Parents should also be referred to an institution that can give proper food and health care to their children as the U.S. have different agencies that can support them. One good example of such agencies is SNAP or Supplemental Nutrition Assistance Program, which offers assistance to a lot of deserving patients, mostly poor families that are unable to provide the basic needs and food for their children.

SNAP also provides community assistance and promotes economic benefits in every community under its foundation. The agency is not a standalone organization, it is made up of a lot of agencies that focuses on helping in the eradication of malnutrition in the country.
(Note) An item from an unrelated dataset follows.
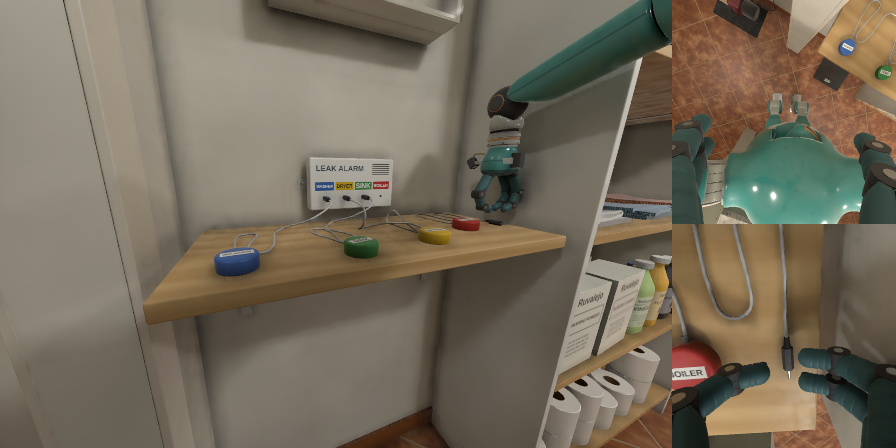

AAP reported that more than 15 million American children live in hunger. "The health effects of hunger on children are pervasive and long-lasting," Dr. Sarah Jane Schwarzenberg co-author of the new policy written for  the American Academy of Pediatrics said. "Which is why our new policy urges pediatricians to take action in and outside of the clinic to conquer food insecurity and promote child health." 

The report shows that children living in hunger are more prone to diseases. And in the case of adolescent boys the risk is high in getting lower bone density. Not only are they physically weak, but their mental and emotional health is also in jeopardy due to the lack of nutritional intake.

The policy was announced and publish last Oct. 23 in the journal Pediatrics.